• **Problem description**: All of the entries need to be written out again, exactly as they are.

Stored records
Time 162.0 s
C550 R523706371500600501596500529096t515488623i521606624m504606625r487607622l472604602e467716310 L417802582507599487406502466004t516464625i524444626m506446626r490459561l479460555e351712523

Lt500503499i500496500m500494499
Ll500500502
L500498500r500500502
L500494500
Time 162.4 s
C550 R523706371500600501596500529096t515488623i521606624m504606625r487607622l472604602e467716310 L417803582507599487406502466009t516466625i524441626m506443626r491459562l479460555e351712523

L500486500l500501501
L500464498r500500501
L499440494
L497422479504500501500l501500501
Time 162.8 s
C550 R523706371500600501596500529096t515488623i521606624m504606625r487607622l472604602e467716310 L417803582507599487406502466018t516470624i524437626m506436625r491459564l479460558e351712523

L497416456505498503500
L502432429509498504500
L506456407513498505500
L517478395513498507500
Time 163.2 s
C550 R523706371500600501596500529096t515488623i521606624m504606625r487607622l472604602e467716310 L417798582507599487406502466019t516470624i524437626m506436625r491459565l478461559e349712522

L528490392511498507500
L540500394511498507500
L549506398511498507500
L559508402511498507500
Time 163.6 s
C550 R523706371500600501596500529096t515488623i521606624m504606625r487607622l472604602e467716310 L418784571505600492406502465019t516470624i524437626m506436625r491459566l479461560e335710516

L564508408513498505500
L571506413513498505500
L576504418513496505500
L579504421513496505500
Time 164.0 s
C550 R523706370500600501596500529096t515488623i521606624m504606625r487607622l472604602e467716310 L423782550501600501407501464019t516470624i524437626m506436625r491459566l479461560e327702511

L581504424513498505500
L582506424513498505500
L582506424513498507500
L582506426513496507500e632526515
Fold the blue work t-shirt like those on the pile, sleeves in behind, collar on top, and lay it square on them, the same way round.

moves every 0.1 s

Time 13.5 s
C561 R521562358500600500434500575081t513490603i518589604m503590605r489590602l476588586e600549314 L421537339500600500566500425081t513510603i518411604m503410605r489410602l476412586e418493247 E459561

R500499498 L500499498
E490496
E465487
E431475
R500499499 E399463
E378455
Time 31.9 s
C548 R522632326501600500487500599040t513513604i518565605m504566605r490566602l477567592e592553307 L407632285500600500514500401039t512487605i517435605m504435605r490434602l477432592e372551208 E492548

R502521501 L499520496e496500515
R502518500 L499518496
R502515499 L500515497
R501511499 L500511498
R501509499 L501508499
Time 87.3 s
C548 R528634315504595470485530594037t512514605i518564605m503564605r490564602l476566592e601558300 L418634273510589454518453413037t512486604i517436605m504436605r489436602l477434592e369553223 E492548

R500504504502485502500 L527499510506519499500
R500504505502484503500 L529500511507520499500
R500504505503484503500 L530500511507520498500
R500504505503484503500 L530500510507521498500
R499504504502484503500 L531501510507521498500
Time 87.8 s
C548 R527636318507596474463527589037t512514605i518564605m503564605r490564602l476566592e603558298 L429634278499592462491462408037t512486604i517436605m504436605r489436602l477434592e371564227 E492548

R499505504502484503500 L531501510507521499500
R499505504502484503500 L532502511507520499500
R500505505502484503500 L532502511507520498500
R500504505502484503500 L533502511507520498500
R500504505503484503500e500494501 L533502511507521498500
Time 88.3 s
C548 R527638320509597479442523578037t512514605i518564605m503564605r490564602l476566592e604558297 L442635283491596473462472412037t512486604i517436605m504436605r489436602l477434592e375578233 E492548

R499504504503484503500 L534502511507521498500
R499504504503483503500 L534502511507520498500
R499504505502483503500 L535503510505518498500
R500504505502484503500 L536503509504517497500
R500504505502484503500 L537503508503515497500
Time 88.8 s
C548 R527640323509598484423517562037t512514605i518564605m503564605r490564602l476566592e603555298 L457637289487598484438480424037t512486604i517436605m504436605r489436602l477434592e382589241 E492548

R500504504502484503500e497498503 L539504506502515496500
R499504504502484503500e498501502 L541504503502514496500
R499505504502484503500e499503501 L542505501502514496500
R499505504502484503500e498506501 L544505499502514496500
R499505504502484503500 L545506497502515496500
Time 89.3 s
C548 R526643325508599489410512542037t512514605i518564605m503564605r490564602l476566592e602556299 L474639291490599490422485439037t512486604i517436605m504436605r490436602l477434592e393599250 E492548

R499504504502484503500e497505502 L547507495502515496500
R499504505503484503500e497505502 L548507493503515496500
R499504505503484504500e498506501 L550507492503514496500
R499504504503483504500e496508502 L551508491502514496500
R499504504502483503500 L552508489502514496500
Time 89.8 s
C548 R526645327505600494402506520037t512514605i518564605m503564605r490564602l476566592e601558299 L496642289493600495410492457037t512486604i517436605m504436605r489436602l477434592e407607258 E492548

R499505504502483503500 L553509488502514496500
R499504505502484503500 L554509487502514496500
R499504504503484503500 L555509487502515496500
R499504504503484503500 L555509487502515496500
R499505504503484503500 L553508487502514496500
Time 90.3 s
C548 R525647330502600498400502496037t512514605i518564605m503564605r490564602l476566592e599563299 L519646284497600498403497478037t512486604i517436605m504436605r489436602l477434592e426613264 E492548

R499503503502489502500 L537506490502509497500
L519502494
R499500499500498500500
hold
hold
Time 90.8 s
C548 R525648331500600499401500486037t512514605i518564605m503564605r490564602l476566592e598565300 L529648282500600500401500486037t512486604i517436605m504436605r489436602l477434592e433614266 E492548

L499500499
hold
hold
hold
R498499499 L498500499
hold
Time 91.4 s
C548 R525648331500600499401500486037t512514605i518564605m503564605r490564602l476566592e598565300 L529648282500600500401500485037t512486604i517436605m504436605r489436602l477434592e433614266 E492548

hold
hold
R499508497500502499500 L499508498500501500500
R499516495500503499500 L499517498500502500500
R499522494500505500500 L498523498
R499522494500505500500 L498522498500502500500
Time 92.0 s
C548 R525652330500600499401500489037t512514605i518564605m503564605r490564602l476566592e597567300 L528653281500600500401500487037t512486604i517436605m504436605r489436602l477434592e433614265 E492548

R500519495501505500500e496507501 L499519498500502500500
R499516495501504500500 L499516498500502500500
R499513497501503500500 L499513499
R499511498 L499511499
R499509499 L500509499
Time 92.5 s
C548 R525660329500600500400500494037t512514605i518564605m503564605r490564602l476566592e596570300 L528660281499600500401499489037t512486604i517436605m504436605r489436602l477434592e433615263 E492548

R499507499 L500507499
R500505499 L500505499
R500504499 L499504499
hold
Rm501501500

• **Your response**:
Time 162.0 s
C550 R523706371500600501596500529096t515488623i521606624m504606625r487607622l472604602e467716310 L417802582507599487406502466004t516464625i524444626m506446626r490459561l479460555e351712523

Lt500503499i500496500m500494499
Ll500500502
L500498500r500500502
L500494500
Time 162.4 s
C550 R523706371500600501596500529096t515488623i521606624m504606625r487607622l472604602e467716310 L417803582507599487406502466009t516466625i524441626m506443626r491459562l479460555e351712523

L500486500l500501501
L500464498r500500501
L499440494
L497422479504500501500l501500501
Time 162.8 s
C550 R523706371500600501596500529096t515488623i521606624m504606625r487607622l472604602e467716310 L417803582507599487406502466018t516470624i524437626m506436625r491459564l479460558e351712523

L497416456505498503500
L502432429509498504500
L506456407513498505500
L517478395513498507500
Time 163.2 s
C550 R523706371500600501596500529096t515488623i521606624m504606625r487607622l472604602e467716310 L417798582507599487406502466019t516470624i524437626m506436625r491459565l478461559e349712522

L528490392511498507500
L540500394511498507500
L549506398511498507500
L559508402511498507500
Time 163.6 s
C550 R523706371500600501596500529096t515488623i521606624m504606625r487607622l472604602e467716310 L418784571505600492406502465019t516470624i524437626m506436625r491459566l479461560e335710516

L564508408513498505500
L571506413513498505500
L576504418513496505500
L579504421513496505500
Time 164.0 s
C550 R523706370500600501596500529096t515488623i521606624m504606625r487607622l472604602e467716310 L423782550501600501407501464019t516470624i524437626m506436625r491459566l479461560e327702511

L581504424513498505500
L582506424513498505500
L582506424513498507500
L582506426513496507500e632526515
Fold the blue work t-shirt like those on the pile, sleeves in behind, collar on top, and lay it square on them, the same way round.

moves every 0.1 s

Time 13.5 s
C561 R521562358500600500434500575081t513490603i518589604m503590605r489590602l476588586e600549314 L421537339500600500566500425081t513510603i518411604m503410605r489410602l476412586e418493247 E459561

R500499498 L500499498
E490496
E465487
E431475
R500499499 E399463
E378455
Time 31.9 s
C548 R522632326501600500487500599040t513513604i518565605m504566605r490566602l477567592e592553307 L407632285500600500514500401039t512487605i517435605m504435605r490434602l477432592e372551208 E492548

R502521501 L499520496e496500515
R502518500 L499518496
R502515499 L500515497
R501511499 L500511498
R501509499 L501508499
Time 87.3 s
C548 R528634315504595470485530594037t512514605i518564605m503564605r490564602l476566592e601558300 L418634273510589454518453413037t512486604i517436605m504436605r489436602l477434592e369553223 E492548

R500504504502485502500 L527499510506519499500
R500504505502484503500 L529500511507520499500
R500504505503484503500 L530500511507520498500
R500504505503484503500 L530500510507521498500
R499504504502484503500 L531501510507521498500
Time 87.8 s
C548 R527636318507596474463527589037t512514605i518564605m503564605r490564602l476566592e603558298 L429634278499592462491462408037t512486604i517436605m504436605r489436602l477434592e371564227 E492548

R499505504502484503500 L531501510507521499500
R499505504502484503500 L532502511507520499500
R500505505502484503500 L532502511507520498500
R500504505502484503500 L533502511507520498500
R500504505503484503500e500494501 L533502511507521498500
Time 88.3 s
C548 R527638320509597479442523578037t512514605i518564605m503564605r490564602l476566592e604558297 L442635283491596473462472412037t512486604i517436605m504436605r489436602l477434592e375578233 E492548

R499504504503484503500 L534502511507521498500
R499504504503483503500 L534502511507520498500
R499504505502483503500 L535503510505518498500
R500504505502484503500 L536503509504517497500
R500504505502484503500 L537503508503515497500
Time 88.8 s
C548 R527640323509598484423517562037t512514605i518564605m503564605r490564602l476566592e603555298 L457637289487598484438480424037t512486604i517436605m504436605r489436602l477434592e382589241 E492548

R500504504502484503500e497498503 L539504506502515496500
R499504504502484503500e498501502 L541504503502514496500
R499505504502484503500e499503501 L542505501502514496500
R499505504502484503500e498506501 L544505499502514496500
R499505504502484503500 L545506497502515496500
Time 89.3 s
C548 R526643325508599489410512542037t512514605i518564605m503564605r490564602l476566592e602556299 L474639291490599490422485439037t512486604i517436605m504436605r490436602l477434592e393599250 E492548

R499504504502484503500e497505502 L547507495502515496500
R499504505503484503500e497505502 L548507493503515496500
R499504505503484504500e498506501 L550507492503514496500
R499504504503483504500e496508502 L551508491502514496500
R499504504502483503500 L552508489502514496500
Time 89.8 s
C548 R526645327505600494402506520037t512514605i518564605m503564605r490564602l476566592e601558299 L496642289493600495410492457037t512486604i517436605m504436605r489436602l477434592e407607258 E492548

R499505504502483503500 L553509488502514496500
R499504505502484503500 L554509487502514496500
R499504504503484503500 L555509487502515496500
R499504504503484503500 L555509487502515496500
R499505504503484503500 L553508487502514496500
Time 90.3 s
C548 R525647330502600498400502496037t512514605i518564605m503564605r490564602l476566592e599563299 L519646284497600498403497478037t512486604i517436605m504436605r489436602l477434592e426613264 E492548

R499503503502489502500 L537506490502509497500
L519502494
R499500499500498500500
hold
hold
Time 90.8 s
C548 R525648331500600499401500486037t512514605i518564605m503564605r490564602l476566592e598565300 L529648282500600500401500486037t512486604i517436605m504436605r489436602l477434592e433614266 E492548

L499500499
hold
hold
hold
R498499499 L498500499
hold
Time 91.4 s
C548 R525648331500600499401500486037t512514605i518564605m503564605r490564602l476566592e598565300 L529648282500600500401500485037t512486604i517436605m504436605r489436602l477434592e433614266 E492548

hold
hold
R499508497500502499500 L499508498500501500500
R499516495500503499500 L499517498500502500500
R499522494500505500500 L498523498
R499522494500505500500 L498522498500502500500
Time 92.0 s
C548 R525652330500600499401500489037t512514605i518564605m503564605r490564602l476566592e597567300 L528653281500600500401500487037t512486604i517436605m504436605r489436602l477434592e433614265 E492548

R500519495501505500500e496507501 L499519498500502500500
R499516495501504500500 L499516498500502500500
R499513497501503500500 L499513499
R499511498 L499511499
R499509499 L500509499
Time 92.5 s
C548 R525660329500600500400500494037t512514605i518564605m503564605r490564602l476566592e596570300 L528660281499600500401499489037t512486604i517436605m504436605r489436602l477434592e433615263 E492548

R499507499 L500507499
R500505499 L500505499
R500504499 L499504499
hold
Rm501501500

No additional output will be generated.